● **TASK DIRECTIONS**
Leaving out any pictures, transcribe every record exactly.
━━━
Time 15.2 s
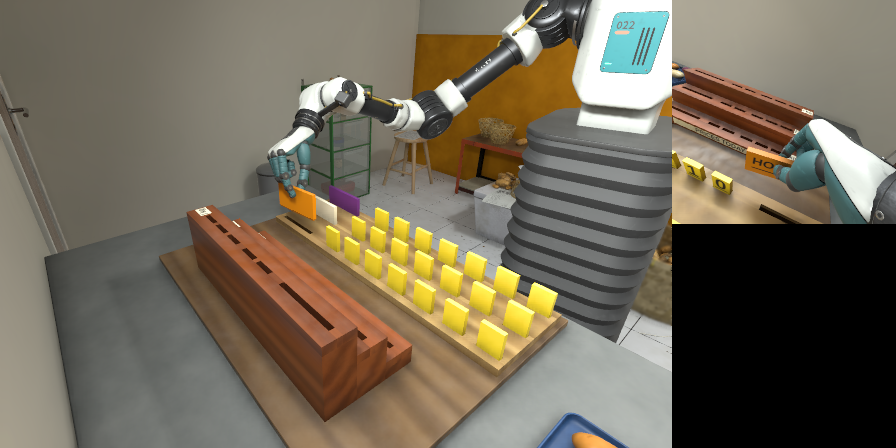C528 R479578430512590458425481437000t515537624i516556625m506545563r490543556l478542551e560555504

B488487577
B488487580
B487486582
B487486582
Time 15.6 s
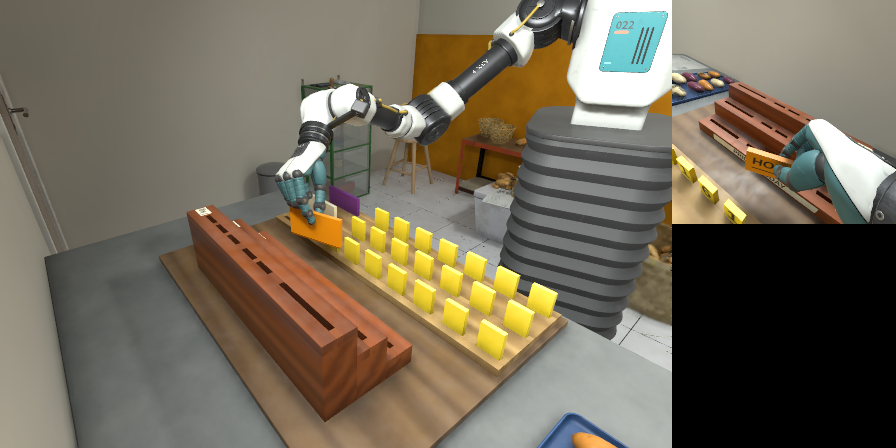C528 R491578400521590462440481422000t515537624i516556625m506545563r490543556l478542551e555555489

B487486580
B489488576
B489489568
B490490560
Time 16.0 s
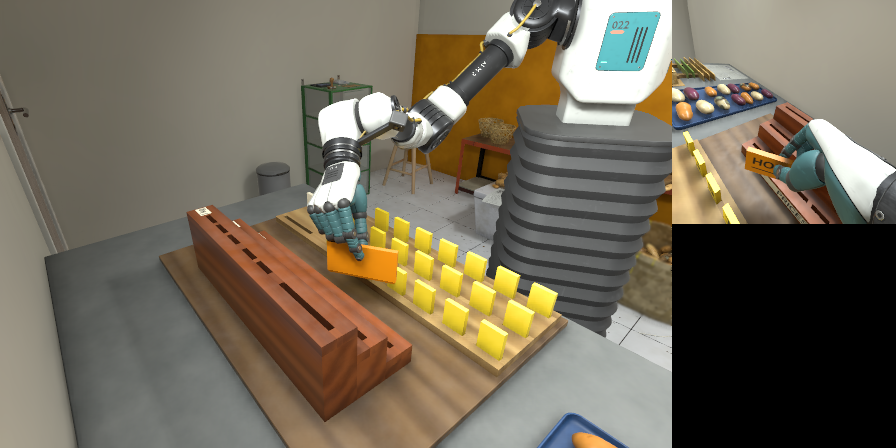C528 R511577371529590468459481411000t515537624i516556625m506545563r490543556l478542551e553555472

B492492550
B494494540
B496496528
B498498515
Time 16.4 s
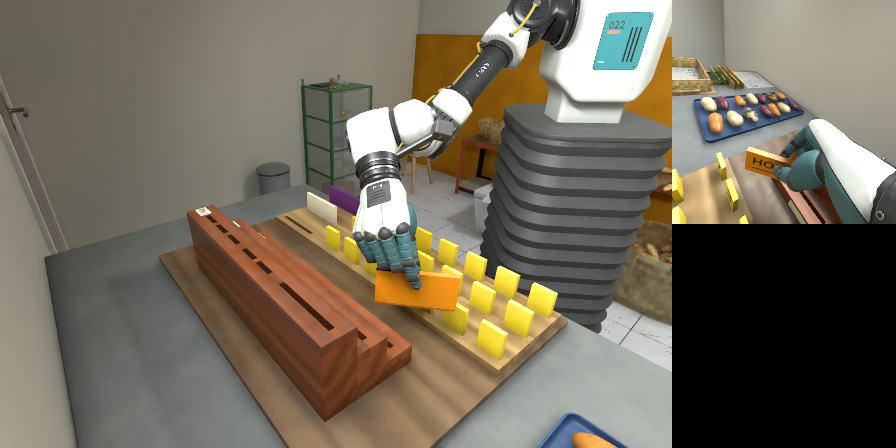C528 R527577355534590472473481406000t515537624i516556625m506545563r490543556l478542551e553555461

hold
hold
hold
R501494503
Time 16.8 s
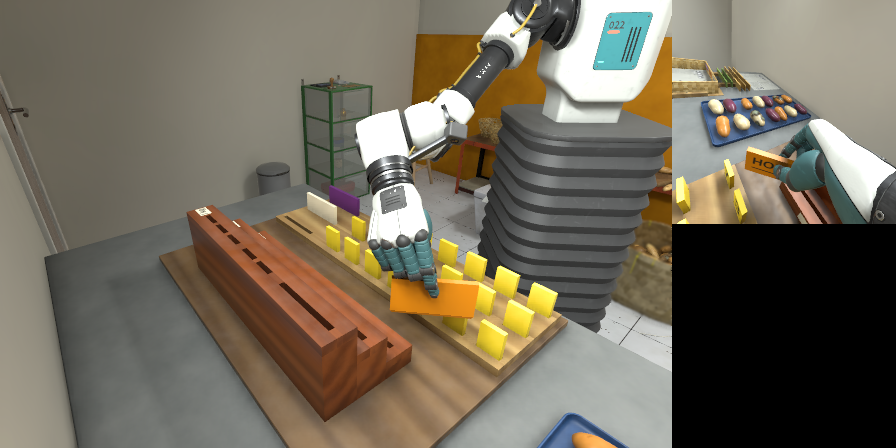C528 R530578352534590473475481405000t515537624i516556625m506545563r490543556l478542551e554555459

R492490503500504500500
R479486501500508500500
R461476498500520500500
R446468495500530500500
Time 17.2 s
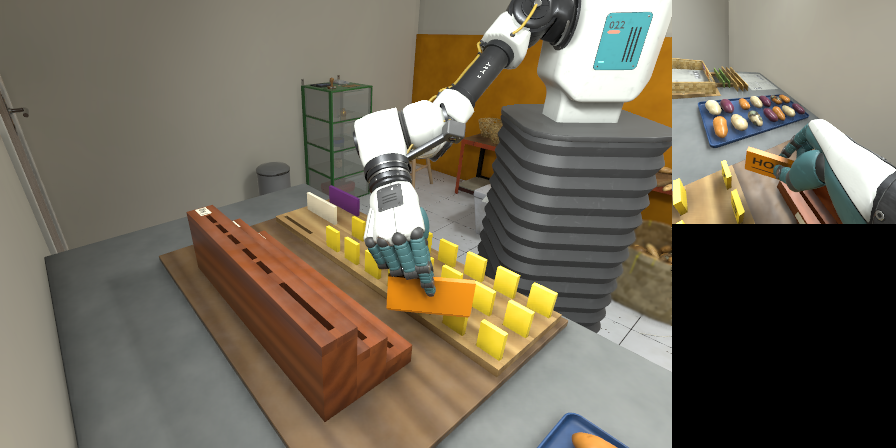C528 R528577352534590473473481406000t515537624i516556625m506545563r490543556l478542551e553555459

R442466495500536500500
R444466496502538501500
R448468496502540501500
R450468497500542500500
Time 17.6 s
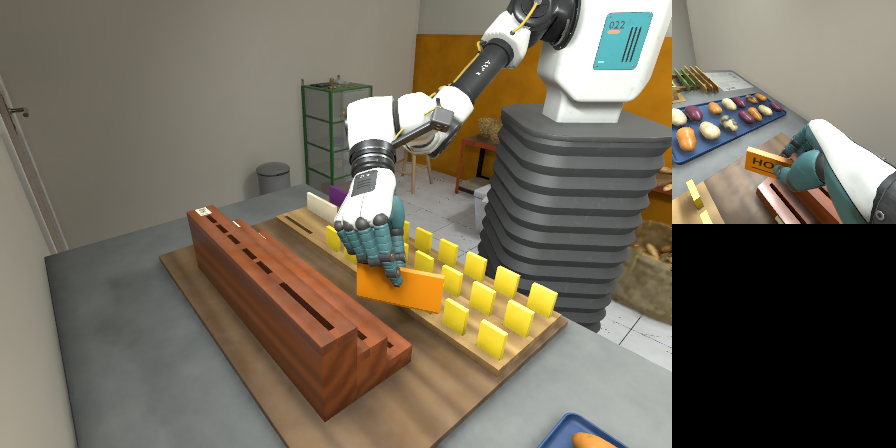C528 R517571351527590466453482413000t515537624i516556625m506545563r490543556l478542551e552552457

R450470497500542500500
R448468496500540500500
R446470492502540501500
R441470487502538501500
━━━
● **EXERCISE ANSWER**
Time 15.2 s
C528 R479578430512590458425481437000t515537624i516556625m506545563r490543556l478542551e560555504

B488487577
B488487580
B487486582
B487486582
Time 15.6 s
C528 R491578400521590462440481422000t515537624i516556625m506545563r490543556l478542551e555555489

B487486580
B489488576
B489489568
B490490560
Time 16.0 s
C528 R511577371529590468459481411000t515537624i516556625m506545563r490543556l478542551e553555472

B492492550
B494494540
B496496528
B498498515
Time 16.4 s
C528 R527577355534590472473481406000t515537624i516556625m506545563r490543556l478542551e553555461

hold
hold
hold
R501494503
Time 16.8 s
C528 R530578352534590473475481405000t515537624i516556625m506545563r490543556l478542551e554555459

R492490503500504500500
R479486501500508500500
R461476498500520500500
R446468495500530500500
Time 17.2 s
C528 R528577352534590473473481406000t515537624i516556625m506545563r490543556l478542551e553555459

R442466495500536500500
R444466496502538501500
R448468496502540501500
R450468497500542500500
Time 17.6 s
C528 R517571351527590466453482413000t515537624i516556625m506545563r490543556l478542551e552552457

R450470497500542500500
R448468496500540500500
R446470492502540501500
R441470487502538501500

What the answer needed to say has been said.